ECLI:NL:RBDHA:2020:15020
Rechtbank Den Haag
- Eerste aanleg - enkelvoudig
- Rechtspraak.nl
Bewaring van vreemdeling en afwijzing verzoek om schadevergoeding
In deze zaak heeft de Rechtbank Den Haag op 26 november 2020 uitspraak gedaan in een bestuursrechtelijke procedure betreffende de bewaring van een vreemdeling. De eiser, vertegenwoordigd door zijn gemachtigde mr. J.P.W. Temminck Tuinstra, had beroep ingesteld tegen een besluit van de Staatssecretaris van Justitie en Veiligheid, die op 13 november 2020 de maatregel van bewaring had opgelegd op grond van artikel 59 van de Vreemdelingenwet 2000. De rechtbank heeft vastgesteld dat de maatregel was opgelegd omdat er een risico bestond dat de eiser zich aan het toezicht zou onttrekken en de voorbereiding van zijn vertrek of uitzetting zou ontwijken.

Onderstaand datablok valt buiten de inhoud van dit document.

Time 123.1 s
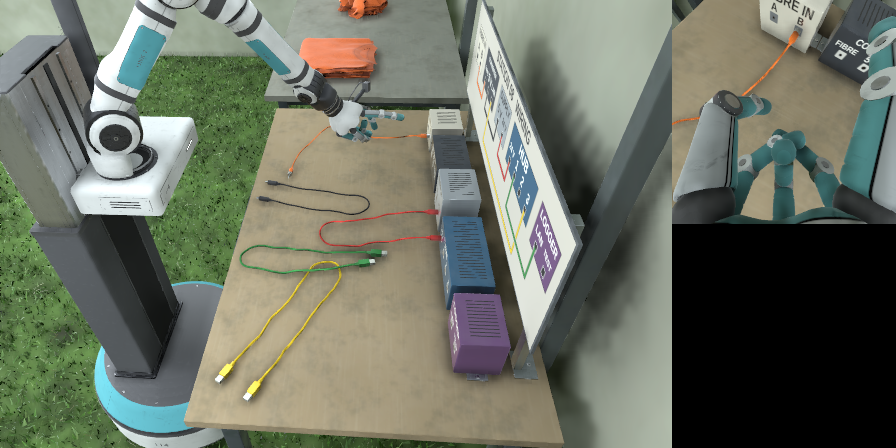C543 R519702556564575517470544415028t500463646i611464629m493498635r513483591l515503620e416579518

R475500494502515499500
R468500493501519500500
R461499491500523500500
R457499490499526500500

Tijdens de zitting op 23 november 2020 heeft de rechtbank de argumenten van de eiser gehoord, die betwistte dat de gronden voor bewaring zwaarwegend waren. De rechtbank oordeelde echter dat de feitelijke juistheid van de zware gronden voldoende was aangetoond, met name dat de eiser Nederland niet op de voorgeschreven wijze was binnengekomen. De rechtbank concludeerde dat de overige gronden voor bewaring niet meer besproken hoefden te worden, omdat de combinatie van de zware gronden voldoende was om de maatregel te rechtvaardigen.

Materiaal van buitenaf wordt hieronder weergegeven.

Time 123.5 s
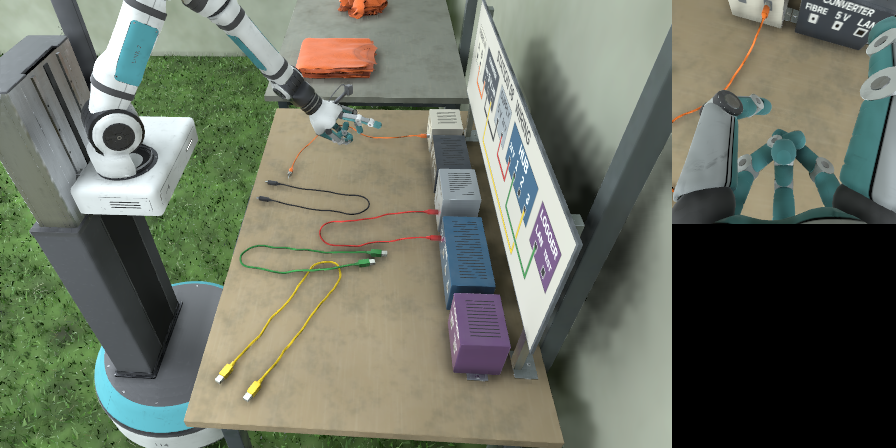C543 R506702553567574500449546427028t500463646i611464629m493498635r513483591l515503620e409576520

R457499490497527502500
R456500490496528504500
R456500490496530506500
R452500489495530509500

De eiser voerde ook aan dat verweerder een lichter middel had moeten overwegen, gezien zijn verblijf in een medische opvanglocatie en zijn meewerkende houding. De rechtbank oordeelde echter dat verweerder voldoende had gemotiveerd waarom bewaring noodzakelijk was en dat er geen bewijs was dat de eiser daadwerkelijk in de medische opvanglocatie verbleef. De rechtbank verklaarde het beroep ongegrond en wees het verzoek om schadevergoeding af, zonder aanleiding voor een proceskostenveroordeling.